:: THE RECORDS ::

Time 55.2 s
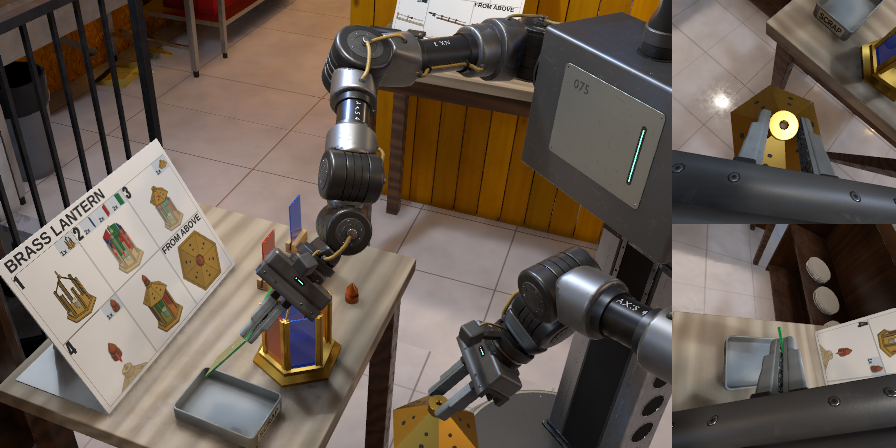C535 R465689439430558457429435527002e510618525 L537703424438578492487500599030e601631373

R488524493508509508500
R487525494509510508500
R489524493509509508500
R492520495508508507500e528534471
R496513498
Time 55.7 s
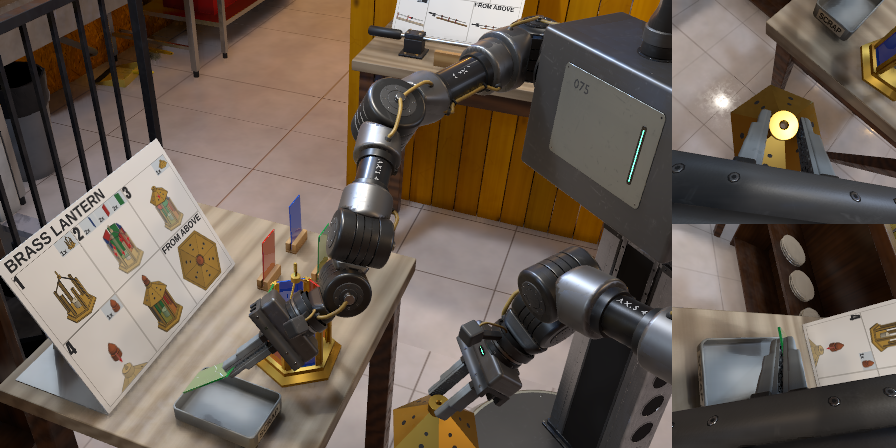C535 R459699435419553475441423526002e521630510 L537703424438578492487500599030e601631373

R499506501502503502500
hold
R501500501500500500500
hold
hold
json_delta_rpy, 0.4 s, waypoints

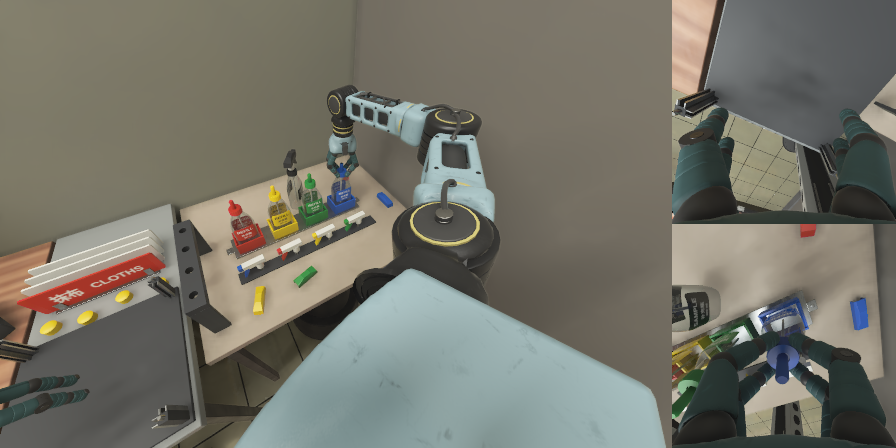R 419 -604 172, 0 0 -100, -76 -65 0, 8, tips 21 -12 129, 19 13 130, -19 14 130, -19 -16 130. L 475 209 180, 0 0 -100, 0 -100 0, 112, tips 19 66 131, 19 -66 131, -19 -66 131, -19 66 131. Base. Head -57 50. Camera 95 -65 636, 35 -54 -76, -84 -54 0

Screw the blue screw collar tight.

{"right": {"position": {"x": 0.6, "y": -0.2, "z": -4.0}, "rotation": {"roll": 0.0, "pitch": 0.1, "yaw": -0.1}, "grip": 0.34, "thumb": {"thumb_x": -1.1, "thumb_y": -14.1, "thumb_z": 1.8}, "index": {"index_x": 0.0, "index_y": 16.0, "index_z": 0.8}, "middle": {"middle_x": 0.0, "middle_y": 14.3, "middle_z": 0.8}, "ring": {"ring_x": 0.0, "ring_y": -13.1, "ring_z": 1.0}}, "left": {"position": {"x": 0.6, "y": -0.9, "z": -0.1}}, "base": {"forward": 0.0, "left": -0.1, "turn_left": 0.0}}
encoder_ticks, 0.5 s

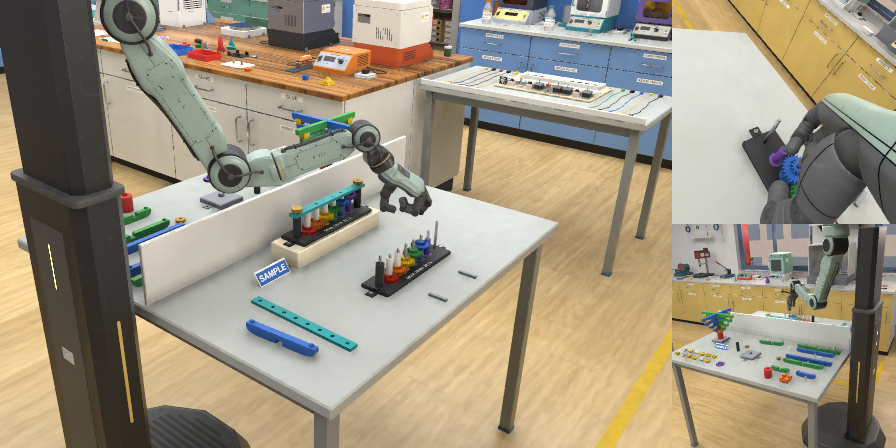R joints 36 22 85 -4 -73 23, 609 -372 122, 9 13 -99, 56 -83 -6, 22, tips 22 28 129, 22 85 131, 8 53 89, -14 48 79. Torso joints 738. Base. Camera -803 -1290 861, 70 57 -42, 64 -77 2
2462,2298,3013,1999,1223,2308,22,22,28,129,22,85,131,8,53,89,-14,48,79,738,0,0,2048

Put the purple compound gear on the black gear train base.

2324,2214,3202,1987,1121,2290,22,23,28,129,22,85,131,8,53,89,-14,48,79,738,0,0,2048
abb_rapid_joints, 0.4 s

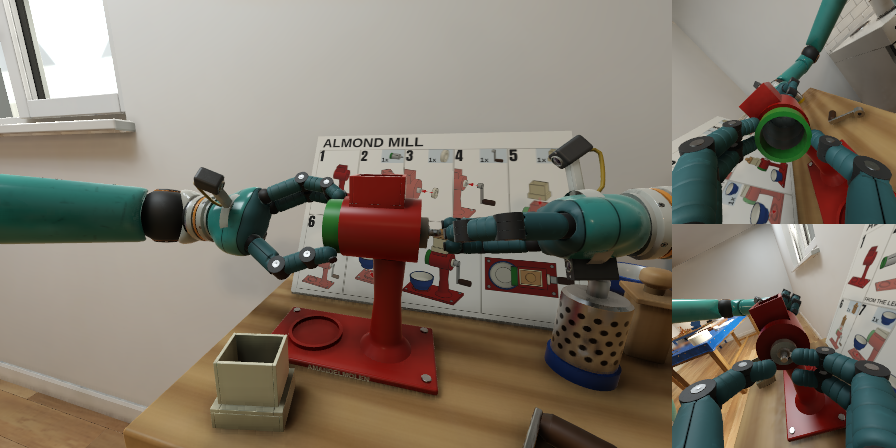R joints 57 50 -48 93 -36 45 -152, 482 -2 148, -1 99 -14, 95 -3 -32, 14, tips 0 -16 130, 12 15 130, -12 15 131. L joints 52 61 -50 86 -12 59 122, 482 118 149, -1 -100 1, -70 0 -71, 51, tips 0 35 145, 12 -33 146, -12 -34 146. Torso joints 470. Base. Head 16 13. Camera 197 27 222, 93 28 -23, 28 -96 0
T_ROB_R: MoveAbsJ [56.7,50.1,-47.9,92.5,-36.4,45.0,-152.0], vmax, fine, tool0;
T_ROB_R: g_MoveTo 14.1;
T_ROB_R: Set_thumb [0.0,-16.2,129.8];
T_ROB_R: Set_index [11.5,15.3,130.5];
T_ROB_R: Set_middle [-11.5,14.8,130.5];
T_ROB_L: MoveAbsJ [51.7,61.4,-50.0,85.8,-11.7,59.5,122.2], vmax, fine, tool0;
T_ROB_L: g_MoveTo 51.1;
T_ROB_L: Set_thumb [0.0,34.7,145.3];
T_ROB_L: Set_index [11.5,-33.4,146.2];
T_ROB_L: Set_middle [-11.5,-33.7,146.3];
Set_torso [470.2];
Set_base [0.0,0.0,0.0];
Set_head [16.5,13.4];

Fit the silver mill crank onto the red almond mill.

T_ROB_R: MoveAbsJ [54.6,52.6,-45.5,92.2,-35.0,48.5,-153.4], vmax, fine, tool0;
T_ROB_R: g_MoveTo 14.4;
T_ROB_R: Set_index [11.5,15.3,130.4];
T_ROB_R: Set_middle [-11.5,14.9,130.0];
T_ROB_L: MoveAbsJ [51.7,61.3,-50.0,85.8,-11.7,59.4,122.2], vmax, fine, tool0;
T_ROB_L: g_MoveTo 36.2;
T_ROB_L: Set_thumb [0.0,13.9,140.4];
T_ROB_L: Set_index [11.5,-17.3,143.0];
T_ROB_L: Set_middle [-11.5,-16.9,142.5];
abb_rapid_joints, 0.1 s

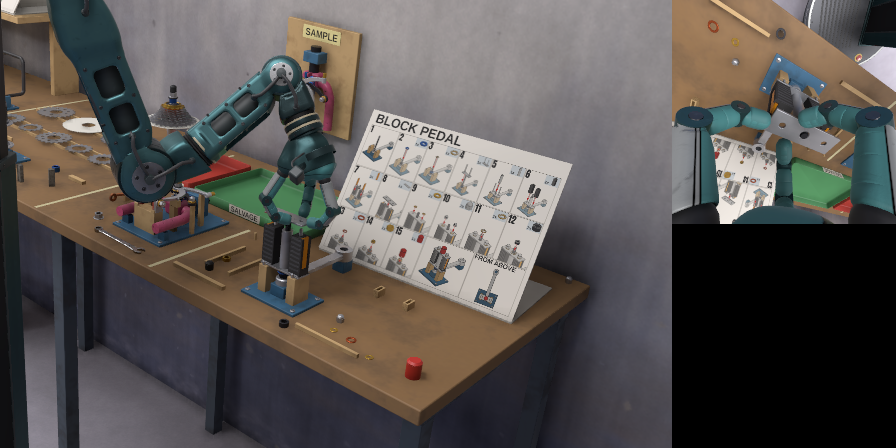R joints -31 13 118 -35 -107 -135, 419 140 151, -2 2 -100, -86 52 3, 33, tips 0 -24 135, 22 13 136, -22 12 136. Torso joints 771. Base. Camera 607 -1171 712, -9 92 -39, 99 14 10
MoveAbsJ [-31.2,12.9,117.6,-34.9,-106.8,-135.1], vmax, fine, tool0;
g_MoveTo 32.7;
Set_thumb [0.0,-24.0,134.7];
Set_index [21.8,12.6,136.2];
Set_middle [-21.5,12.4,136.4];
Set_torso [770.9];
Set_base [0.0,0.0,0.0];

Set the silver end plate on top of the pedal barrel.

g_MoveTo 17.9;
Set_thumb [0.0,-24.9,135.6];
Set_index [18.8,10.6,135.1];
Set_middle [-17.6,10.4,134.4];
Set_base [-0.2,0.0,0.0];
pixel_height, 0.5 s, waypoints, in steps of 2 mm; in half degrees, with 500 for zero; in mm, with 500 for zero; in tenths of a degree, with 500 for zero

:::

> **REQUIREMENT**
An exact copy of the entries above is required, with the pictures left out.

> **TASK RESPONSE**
Time 55.2 s
C535 R465689439430558457429435527002e510618525 L537703424438578492487500599030e601631373

R488524493508509508500
R487525494509510508500
R489524493509509508500
R492520495508508507500e528534471
R496513498
Time 55.7 s
C535 R459699435419553475441423526002e521630510 L537703424438578492487500599030e601631373

R499506501502503502500
hold
R501500501500500500500
hold
hold
json_delta_rpy, 0.4 s, waypoints

R 419 -604 172, 0 0 -100, -76 -65 0, 8, tips 21 -12 129, 19 13 130, -19 14 130, -19 -16 130. L 475 209 180, 0 0 -100, 0 -100 0, 112, tips 19 66 131, 19 -66 131, -19 -66 131, -19 66 131. Base. Head -57 50. Camera 95 -65 636, 35 -54 -76, -84 -54 0

Screw the blue screw collar tight.

{"right": {"position": {"x": 0.6, "y": -0.2, "z": -4.0}, "rotation": {"roll": 0.0, "pitch": 0.1, "yaw": -0.1}, "grip": 0.34, "thumb": {"thumb_x": -1.1, "thumb_y": -14.1, "thumb_z": 1.8}, "index": {"index_x": 0.0, "index_y": 16.0, "index_z": 0.8}, "middle": {"middle_x": 0.0, "middle_y": 14.3, "middle_z": 0.8}, "ring": {"ring_x": 0.0, "ring_y": -13.1, "ring_z": 1.0}}, "left": {"position": {"x": 0.6, "y": -0.9, "z": -0.1}}, "base": {"forward": 0.0, "left": -0.1, "turn_left": 0.0}}
encoder_ticks, 0.5 s

R joints 36 22 85 -4 -73 23, 609 -372 122, 9 13 -99, 56 -83 -6, 22, tips 22 28 129, 22 85 131, 8 53 89, -14 48 79. Torso joints 738. Base. Camera -803 -1290 861, 70 57 -42, 64 -77 2
2462,2298,3013,1999,1223,2308,22,22,28,129,22,85,131,8,53,89,-14,48,79,738,0,0,2048

Put the purple compound gear on the black gear train base.

2324,2214,3202,1987,1121,2290,22,23,28,129,22,85,131,8,53,89,-14,48,79,738,0,0,2048
abb_rapid_joints, 0.4 s

R joints 57 50 -48 93 -36 45 -152, 482 -2 148, -1 99 -14, 95 -3 -32, 14, tips 0 -16 130, 12 15 130, -12 15 131. L joints 52 61 -50 86 -12 59 122, 482 118 149, -1 -100 1, -70 0 -71, 51, tips 0 35 145, 12 -33 146, -12 -34 146. Torso joints 470. Base. Head 16 13. Camera 197 27 222, 93 28 -23, 28 -96 0
T_ROB_R: MoveAbsJ [56.7,50.1,-47.9,92.5,-36.4,45.0,-152.0], vmax, fine, tool0;
T_ROB_R: g_MoveTo 14.1;
T_ROB_R: Set_thumb [0.0,-16.2,129.8];
T_ROB_R: Set_index [11.5,15.3,130.5];
T_ROB_R: Set_middle [-11.5,14.8,130.5];
T_ROB_L: MoveAbsJ [51.7,61.4,-50.0,85.8,-11.7,59.5,122.2], vmax, fine, tool0;
T_ROB_L: g_MoveTo 51.1;
T_ROB_L: Set_thumb [0.0,34.7,145.3];
T_ROB_L: Set_index [11.5,-33.4,146.2];
T_ROB_L: Set_middle [-11.5,-33.7,146.3];
Set_torso [470.2];
Set_base [0.0,0.0,0.0];
Set_head [16.5,13.4];

Fit the silver mill crank onto the red almond mill.

T_ROB_R: MoveAbsJ [54.6,52.6,-45.5,92.2,-35.0,48.5,-153.4], vmax, fine, tool0;
T_ROB_R: g_MoveTo 14.4;
T_ROB_R: Set_index [11.5,15.3,130.4];
T_ROB_R: Set_middle [-11.5,14.9,130.0];
T_ROB_L: MoveAbsJ [51.7,61.3,-50.0,85.8,-11.7,59.4,122.2], vmax, fine, tool0;
T_ROB_L: g_MoveTo 36.2;
T_ROB_L: Set_thumb [0.0,13.9,140.4];
T_ROB_L: Set_index [11.5,-17.3,143.0];
T_ROB_L: Set_middle [-11.5,-16.9,142.5];
abb_rapid_joints, 0.1 s

R joints -31 13 118 -35 -107 -135, 419 140 151, -2 2 -100, -86 52 3, 33, tips 0 -24 135, 22 13 136, -22 12 136. Torso joints 771. Base. Camera 607 -1171 712, -9 92 -39, 99 14 10
MoveAbsJ [-31.2,12.9,117.6,-34.9,-106.8,-135.1], vmax, fine, tool0;
g_MoveTo 32.7;
Set_thumb [0.0,-24.0,134.7];
Set_index [21.8,12.6,136.2];
Set_middle [-21.5,12.4,136.4];
Set_torso [770.9];
Set_base [0.0,0.0,0.0];

Set the silver end plate on top of the pedal barrel.

g_MoveTo 17.9;
Set_thumb [0.0,-24.9,135.6];
Set_index [18.8,10.6,135.1];
Set_middle [-17.6,10.4,134.4];
Set_base [-0.2,0.0,0.0];
pixel_height, 0.5 s, waypoints, in steps of 2 mm; in half degrees, with 500 for zero; in mm, with 500 for zero; in tenths of a degree, with 500 for zero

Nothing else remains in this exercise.